Lily straightened like she was putting on armor. "I'll have water."
The waitress blinked. "Okay."
"And," Lily added, "maybe a lemon."
The waitress wrote it like it was a real order and left.
I watched Lily's eyes follow her, then flick back to me.
"So," Lily said, lowering her voice, "I might have… a situation."
Bryce's eyes narrowed slightly. "What kind of situation?"
"The kind," Lily said, "where a grown man talks to people like they're disposable."
I exhaled through my nose. "Ah. So a Tuesday."
Lily ignored me, eyes bright with that righteous heat she got when someone crossed a line.
"I took this temp thing," she said. "Just to… have structure. Money. Something normal. Ted helped me get it."
Bryce nodded. "At his firm?"
Lily nodded back. "At his firm."
I leaned back. "Oh no."
Lily pointed at me. "Don't 'oh no' me. You haven't even heard what he did."
"I don't have to," I said. "Ted's boss is either incompetent, arrogant, or terrifyingly both."

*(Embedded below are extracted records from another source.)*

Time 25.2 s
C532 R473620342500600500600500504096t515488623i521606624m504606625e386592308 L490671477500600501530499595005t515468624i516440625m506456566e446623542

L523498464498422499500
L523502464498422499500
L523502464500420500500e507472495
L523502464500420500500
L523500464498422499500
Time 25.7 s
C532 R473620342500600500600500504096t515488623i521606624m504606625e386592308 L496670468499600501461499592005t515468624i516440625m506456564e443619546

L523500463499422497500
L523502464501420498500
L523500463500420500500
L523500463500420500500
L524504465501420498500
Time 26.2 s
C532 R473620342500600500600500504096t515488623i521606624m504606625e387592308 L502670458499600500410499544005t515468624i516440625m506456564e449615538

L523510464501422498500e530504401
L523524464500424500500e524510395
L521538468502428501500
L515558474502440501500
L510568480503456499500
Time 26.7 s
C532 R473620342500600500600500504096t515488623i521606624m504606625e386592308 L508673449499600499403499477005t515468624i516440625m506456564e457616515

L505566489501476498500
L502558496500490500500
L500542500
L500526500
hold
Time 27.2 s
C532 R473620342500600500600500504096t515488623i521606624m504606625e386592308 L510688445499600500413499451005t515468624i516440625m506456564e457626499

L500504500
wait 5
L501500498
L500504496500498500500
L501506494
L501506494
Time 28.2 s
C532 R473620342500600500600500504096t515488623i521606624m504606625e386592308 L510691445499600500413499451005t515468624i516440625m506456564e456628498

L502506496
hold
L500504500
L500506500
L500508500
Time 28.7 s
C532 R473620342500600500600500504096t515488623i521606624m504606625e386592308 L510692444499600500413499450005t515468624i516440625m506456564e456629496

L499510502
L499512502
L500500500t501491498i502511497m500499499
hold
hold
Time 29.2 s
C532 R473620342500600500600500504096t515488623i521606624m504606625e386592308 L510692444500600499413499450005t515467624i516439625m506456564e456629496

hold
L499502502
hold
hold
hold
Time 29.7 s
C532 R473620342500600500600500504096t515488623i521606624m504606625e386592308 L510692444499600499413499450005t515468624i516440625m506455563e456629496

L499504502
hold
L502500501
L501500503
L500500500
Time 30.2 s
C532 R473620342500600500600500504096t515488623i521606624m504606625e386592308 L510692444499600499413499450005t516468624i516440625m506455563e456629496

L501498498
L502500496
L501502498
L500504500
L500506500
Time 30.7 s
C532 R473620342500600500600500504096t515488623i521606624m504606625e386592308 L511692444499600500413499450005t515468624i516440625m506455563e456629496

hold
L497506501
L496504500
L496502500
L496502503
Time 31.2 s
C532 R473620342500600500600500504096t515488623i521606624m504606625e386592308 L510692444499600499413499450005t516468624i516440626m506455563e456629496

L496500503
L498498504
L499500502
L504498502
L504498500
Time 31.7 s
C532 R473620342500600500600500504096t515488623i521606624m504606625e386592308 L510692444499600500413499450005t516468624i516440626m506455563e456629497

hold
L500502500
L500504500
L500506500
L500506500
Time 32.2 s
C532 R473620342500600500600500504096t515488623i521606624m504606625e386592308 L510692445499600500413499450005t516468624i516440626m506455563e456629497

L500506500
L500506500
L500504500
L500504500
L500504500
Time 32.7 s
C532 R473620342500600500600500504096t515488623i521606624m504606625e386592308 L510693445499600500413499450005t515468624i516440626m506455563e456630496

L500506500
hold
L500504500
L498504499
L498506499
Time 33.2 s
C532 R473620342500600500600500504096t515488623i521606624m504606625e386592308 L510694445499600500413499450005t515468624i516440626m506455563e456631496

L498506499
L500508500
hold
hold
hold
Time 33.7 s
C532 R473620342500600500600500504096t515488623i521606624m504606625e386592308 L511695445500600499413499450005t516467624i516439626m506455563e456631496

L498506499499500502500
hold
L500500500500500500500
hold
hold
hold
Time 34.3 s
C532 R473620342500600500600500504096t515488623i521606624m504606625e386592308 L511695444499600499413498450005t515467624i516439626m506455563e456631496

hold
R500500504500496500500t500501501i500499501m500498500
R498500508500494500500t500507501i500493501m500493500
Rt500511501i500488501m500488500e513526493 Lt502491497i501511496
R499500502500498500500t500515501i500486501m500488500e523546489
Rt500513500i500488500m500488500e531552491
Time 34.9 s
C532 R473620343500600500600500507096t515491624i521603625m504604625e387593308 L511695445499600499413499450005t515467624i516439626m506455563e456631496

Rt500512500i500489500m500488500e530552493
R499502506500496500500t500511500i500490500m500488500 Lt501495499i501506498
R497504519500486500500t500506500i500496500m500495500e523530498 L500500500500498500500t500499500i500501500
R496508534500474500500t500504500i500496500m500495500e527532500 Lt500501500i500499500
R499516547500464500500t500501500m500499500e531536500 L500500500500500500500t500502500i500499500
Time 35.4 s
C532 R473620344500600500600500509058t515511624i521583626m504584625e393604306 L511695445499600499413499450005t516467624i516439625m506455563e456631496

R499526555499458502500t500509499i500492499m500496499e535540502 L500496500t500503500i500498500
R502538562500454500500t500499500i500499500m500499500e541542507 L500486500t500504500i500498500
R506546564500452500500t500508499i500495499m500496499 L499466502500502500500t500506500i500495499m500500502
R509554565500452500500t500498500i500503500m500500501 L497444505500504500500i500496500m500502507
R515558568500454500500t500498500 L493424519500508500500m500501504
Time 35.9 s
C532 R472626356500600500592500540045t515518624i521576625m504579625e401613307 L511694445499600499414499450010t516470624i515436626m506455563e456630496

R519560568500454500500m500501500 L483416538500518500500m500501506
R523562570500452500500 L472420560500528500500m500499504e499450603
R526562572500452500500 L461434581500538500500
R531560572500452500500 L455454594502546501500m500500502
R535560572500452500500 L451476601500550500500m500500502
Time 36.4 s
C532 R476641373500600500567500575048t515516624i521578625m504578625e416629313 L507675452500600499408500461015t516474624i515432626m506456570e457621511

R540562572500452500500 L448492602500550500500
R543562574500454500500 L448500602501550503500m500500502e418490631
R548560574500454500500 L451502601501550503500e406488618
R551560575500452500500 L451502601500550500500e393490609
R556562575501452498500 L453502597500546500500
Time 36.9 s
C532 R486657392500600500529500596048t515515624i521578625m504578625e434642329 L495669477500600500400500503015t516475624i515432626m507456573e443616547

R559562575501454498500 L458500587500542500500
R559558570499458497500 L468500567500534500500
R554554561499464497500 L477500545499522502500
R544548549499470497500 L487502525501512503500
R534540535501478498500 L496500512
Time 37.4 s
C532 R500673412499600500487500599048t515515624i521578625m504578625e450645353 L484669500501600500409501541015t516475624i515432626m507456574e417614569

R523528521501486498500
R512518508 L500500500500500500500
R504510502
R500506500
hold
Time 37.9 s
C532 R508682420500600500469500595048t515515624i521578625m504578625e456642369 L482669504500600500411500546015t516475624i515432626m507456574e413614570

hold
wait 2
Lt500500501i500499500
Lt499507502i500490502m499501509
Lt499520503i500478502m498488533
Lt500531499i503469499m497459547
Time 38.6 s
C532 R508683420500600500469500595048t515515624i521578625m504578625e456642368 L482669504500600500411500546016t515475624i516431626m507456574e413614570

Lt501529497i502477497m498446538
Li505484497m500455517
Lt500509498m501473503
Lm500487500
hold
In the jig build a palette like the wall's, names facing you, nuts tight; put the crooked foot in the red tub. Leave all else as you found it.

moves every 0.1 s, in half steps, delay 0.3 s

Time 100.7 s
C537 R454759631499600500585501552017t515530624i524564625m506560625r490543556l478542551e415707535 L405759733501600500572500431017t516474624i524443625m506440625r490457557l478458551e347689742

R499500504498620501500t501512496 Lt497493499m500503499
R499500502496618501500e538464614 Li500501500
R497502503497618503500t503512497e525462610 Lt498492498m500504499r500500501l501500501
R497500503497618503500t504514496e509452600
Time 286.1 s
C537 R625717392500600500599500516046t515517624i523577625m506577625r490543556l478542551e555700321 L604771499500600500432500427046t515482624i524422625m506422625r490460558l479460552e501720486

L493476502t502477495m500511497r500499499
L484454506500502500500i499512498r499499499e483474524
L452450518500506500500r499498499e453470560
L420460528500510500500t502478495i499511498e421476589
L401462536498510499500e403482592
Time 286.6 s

Lily's mouth tightened. "It's worse. He's… loud. Like, aggressively loud. And he keeps calling Ted 'Teddy' in this tone like Ted is a child."
Bryce's face twitched. "Ted would hate that."
"He does," Lily said. "And the boss keeps talking about his building model like it's… romantic."
I blinked. "Romantic?"
Lily grimaced. "It looks like a penis."
Bryce choked on absolutely nothing.
I stared at Lily. "You're kidding."
"I am not kidding," Lily hissed. "He's obsessed with it. He keeps adding little details like—" she waved her hands helplessly, face flushed— "—like shrubs and leaves and all this stuff that makes it worse!"
Bryce pressed her lips together like she was trying to keep her laughter respectful.
I nodded slowly. "So Ted's boss is designing a phallic monument and bullying him while doing it."
"Yes," Lily snapped. "And everyone just takes it. Like it's normal."
Bryce's voice stayed calm. "Okay. What do you want to do about it?"
Lily's eyes flicked up, sharp. "I want to punish him."
I stared at her.
Lily stared back.
Bryce sighed. "Lily…"
"I'm not talking about violence," Lily said quickly. "I'm talking about justice."
I squinted. "Define justice."
Lily leaned in, whispering like we were in a heist movie.
"Aldrin Justice."
Bryce's expression went flat. "Oh no. Not that."
You see, Lily had always had this little… tradition.
When someone acted like a jerk—real jerk, not "mildly annoying"—Lily didn't yell. She didn't fight. She didn't lecture.
She took something.
Not money. Not anything irreplaceable.
A toy.
A prized possession. Something shiny that screamed, "I'm important."
And then she'd wait.
Because the moment a bully loses a toy, you learn whether they have a soul.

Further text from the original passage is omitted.